72 N.C. 231 | N.C. | 1875
It was properly admitted in this Court that a mortgage of a crop to be grown either not planted, or immature, was a chattel mortgage, and that the defendant was *233 entitled to a fee of twenty cents only upon its registration. Nothing is better settled upon authority than that fructus industriales, although still growing or even if unplanted, are chattels. Benjamin on Sales, 95, 103, cites numerous cases to that effect upon the English Statute of Frauds.
The counsel for the defendant contends here however that the sixty cents here sued for, was paid voluntarily, with a full knowledge of the facts, and therefore cannot be recovered.
The point was not taken below. The case was evidently made up to present the single question which the counsel admitted was against him. If the point were open to the defendant, it is against him, for there was certainly evidence from which the jury might have found that the payment was not voluntary.
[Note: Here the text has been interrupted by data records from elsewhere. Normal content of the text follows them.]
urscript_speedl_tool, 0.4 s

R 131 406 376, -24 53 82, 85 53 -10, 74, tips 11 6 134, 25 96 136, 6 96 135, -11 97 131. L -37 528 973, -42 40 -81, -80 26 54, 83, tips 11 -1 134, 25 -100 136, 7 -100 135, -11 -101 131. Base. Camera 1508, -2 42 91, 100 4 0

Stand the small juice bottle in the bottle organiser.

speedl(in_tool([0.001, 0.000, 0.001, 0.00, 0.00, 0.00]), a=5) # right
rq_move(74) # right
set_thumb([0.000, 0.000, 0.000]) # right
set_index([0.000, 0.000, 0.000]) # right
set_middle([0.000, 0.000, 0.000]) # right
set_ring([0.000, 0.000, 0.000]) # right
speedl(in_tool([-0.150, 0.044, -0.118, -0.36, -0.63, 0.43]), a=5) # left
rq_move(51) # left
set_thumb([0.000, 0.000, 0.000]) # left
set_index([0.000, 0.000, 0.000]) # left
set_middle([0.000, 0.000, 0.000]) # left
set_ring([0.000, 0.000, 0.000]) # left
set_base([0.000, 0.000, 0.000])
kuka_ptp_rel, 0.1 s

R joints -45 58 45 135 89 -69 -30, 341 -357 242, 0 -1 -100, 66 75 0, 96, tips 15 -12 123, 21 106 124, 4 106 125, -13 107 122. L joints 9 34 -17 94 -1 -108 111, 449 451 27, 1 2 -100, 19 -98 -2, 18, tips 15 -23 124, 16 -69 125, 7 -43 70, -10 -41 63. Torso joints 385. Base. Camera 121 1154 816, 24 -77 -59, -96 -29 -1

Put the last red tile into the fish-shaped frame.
Whenever a person is compelled to pay to a public officer, in order to induce him to do his duty, fees which he has no right to claim, they can be recovered back.
The defendant also contends that the plaintiff cannot recover, because he paid the excessive fee as agent of the mortgagee, who would be entitled to recover it. The plaintiff paid the fee as the friend, and in the interest of the mortgagee. But it does not appear that he had been requested to do so, or that the mortgagee subsequently ratified the act. The money paid was the plaintiff's own and he is entitled to recover it.